Illicit trade costs exchequer Rs40-50b annually

Illicit trade costs exchequer Rs40-50b annually. PHOTO: FILE

LAHORE:
The legitimate tobacco industry in Pakistan has urged the government to curb the sale of illicit cigarettes through early introduction of the fiscal marking system.

Rather than repeatedly going through failed Request for Proposals (RFPs), it said, the government should introduce models which could provide a level playing field for all taxpayers and give illicit cigarette manufacturers a tough time.

“For almost a decade, we have been hearing the Federal Board of Revenue (FBR)’s claim that illicit cigarettes cost the national exchequer around Rs40-50 billion annually,” the stakeholders said. “However, majority of these illicit cigarettes, which have around 35% market share, are produced in Khyber-Pakhtunkhwa and Azad Kashmir. If these illicit operators are known, what is stopping the government from taking action,” they asked.

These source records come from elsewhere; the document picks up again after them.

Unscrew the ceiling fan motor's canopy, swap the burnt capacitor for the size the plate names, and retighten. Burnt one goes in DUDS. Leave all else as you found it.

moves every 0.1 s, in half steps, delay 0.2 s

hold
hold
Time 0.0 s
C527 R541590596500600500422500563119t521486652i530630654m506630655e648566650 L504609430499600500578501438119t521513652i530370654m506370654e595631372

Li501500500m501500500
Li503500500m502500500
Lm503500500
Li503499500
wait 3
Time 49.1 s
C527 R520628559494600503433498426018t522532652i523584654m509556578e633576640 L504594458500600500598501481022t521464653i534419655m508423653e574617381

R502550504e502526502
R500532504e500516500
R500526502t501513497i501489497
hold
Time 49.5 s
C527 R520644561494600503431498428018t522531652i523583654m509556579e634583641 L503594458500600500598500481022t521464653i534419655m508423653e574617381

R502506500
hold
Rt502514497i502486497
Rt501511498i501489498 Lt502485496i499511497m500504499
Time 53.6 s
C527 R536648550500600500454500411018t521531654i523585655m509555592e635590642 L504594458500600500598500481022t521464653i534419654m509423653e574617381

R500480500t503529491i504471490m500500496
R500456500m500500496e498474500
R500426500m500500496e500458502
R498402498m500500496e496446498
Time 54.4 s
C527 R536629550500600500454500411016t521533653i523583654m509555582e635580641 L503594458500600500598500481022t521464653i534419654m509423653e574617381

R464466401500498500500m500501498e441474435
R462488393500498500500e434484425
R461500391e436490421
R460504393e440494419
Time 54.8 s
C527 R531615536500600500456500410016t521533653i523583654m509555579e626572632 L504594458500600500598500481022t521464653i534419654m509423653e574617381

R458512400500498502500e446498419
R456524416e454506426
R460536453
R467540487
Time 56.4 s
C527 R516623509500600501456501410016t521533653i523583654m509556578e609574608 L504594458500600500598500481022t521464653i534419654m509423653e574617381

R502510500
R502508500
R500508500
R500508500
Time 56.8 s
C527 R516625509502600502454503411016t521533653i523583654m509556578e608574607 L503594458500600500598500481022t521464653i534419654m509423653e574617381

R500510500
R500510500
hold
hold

The new government recently made amendments that were incorporated into the supplementary budget in order to control the sale of illicit cigarettes. In an interview, the finance minister stated that the government was considering introducing a track and trace system to limit the supply of illicit cigarettes.

The stakeholders pointed out that it was not for the first time such a technology was being considered, adding the primary reason for all the previous failed attempts was that the RFPs were flawed and anti-competitive.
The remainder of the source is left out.